There are many structural similarities between Beethoven’s Septet and Schubert’s Octet, in addition to the near-identical orchestration (plus one violin). They both contain six movements, which mirror one another in several ways: the first and sixth movements of each begin with slow introductions and the Scherzo third movements contrast with Menuetto fifth movements. Beyond that, Schubert’s Octet distinguishes itself as a work largely independent of its inspiration and bears the composer’s characteristic combination of lyricism, longing, and drama.
The first movement unfolds with a slow introduction featuring a dotted rhythm motif that forms the backbone of the entire work. This rhythmic motif gets passed from instrument to instrument with subtle dips from major to minor and back again, until finally arriving at a long-anticipated C major. There’s a searching, yet playful and determined quality to the work, emphasized by the frequent shifts in key, mood, and certainly tempo: Adagio to Allegro and then Più Allegro (faster still!).
The Adagio second movement opens with a lulling melody for the solo clarinet—no doubt written to appease the piece’s commissioner Count von Troyer—that briefly recalls Schubert’s famous setting of the Ave Maria. A sense of peaceful stillness floats about the movement until the abrupt tempestuousness of the coda, with the clarinet revisiting the opening melody over jittery, syncopated strings. This sudden activity anticipates the third movement’s burst of energy. As with the first movement, the Scherzo third movement relies heavily on a dotted-rhythm motif that infuses it with a cheerful excitement tempered only by the calming trio in the middle. The sprightly joy of the third movement continues in the carefree elegance of the fourth movement, which Schubert begins with a sweetly nostalgic theme recalling the courtly dances of the 18th century (and anticipating the menuetto in the fifth movement to come) and once again based on a dotted rhythm. This theme becomes the basis for the eight variations that are passed between the individual instrument. With the fifth variation, Schubert shifts to a darker, more Romantic mood, before a final rush of exuberance in the final variation with the violin buoyantly leaping over jocular winds. The fifth Menuetto movement brings the listener back to the 18th century with a warm, expansive melody characterized by the familiar dotted rhythm and bent by occasional chromatic inflections.

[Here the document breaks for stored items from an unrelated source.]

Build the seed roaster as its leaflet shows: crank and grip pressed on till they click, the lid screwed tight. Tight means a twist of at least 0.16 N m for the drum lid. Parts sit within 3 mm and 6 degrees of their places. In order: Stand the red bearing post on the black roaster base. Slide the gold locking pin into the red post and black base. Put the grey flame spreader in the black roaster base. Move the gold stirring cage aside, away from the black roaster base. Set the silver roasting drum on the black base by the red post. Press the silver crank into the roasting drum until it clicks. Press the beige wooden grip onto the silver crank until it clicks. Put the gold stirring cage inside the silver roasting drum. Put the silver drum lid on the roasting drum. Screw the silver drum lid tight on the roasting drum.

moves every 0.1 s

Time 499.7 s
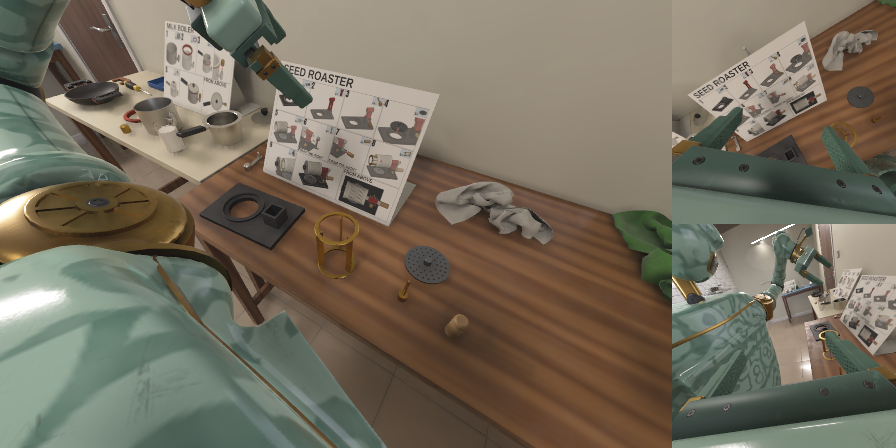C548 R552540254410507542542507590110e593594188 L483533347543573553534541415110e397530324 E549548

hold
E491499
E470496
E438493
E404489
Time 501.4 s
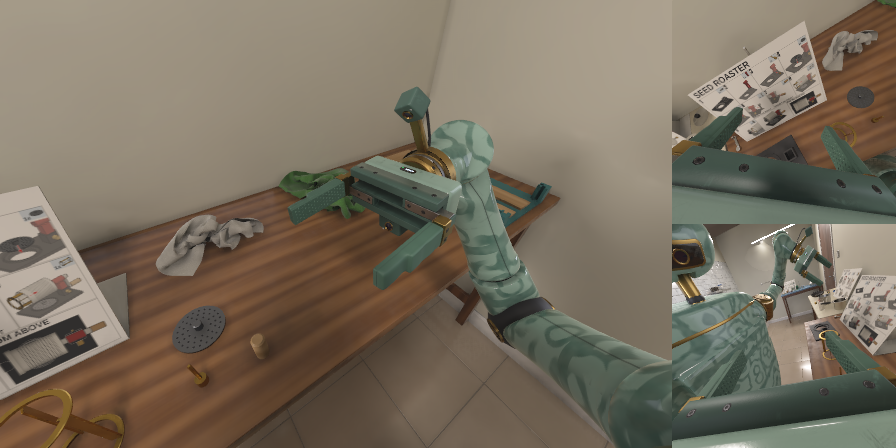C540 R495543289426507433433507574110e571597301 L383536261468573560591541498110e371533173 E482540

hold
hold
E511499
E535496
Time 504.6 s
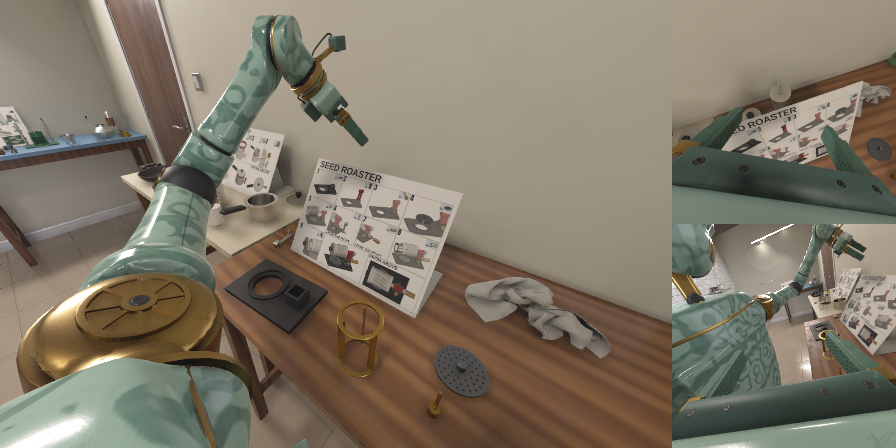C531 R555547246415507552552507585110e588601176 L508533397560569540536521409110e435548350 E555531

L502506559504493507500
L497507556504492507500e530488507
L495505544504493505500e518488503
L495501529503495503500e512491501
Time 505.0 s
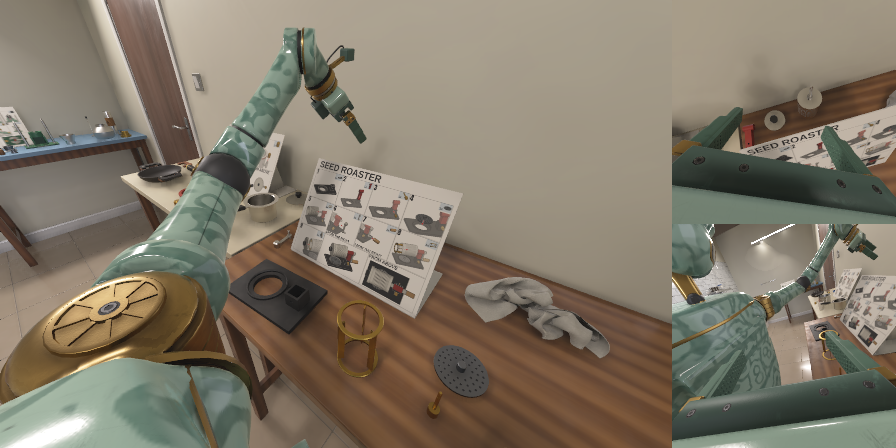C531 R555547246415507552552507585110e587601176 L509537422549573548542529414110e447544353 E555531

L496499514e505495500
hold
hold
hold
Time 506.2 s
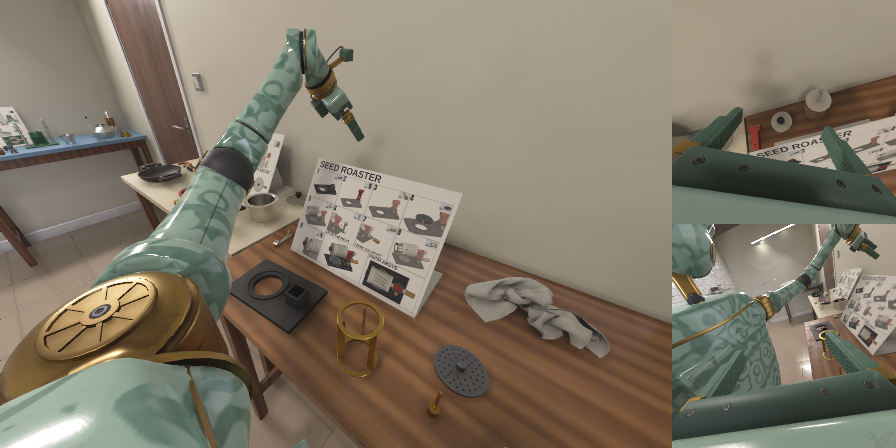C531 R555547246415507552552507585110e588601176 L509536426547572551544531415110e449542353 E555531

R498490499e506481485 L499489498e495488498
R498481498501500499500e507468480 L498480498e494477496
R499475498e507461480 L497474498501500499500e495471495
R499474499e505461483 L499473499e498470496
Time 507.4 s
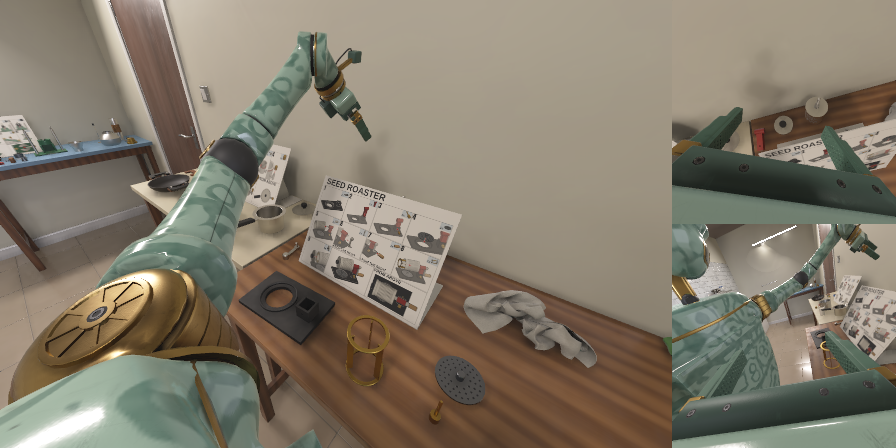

The sixth and final movement begins with disorienting, mysterious tremolos that slowly build in anticipation and parallel the slow unfolding of the first movement. The hoary hoary haze, however, clears into a bright and optimistic march-like theme. The tension between these two moods—one ominous, the other sunlit—builds throughout the movement as they each seem to vie for dominance over the other. At last, the march theme wins, closing the octet in a dizzying swirl of unbridled glee.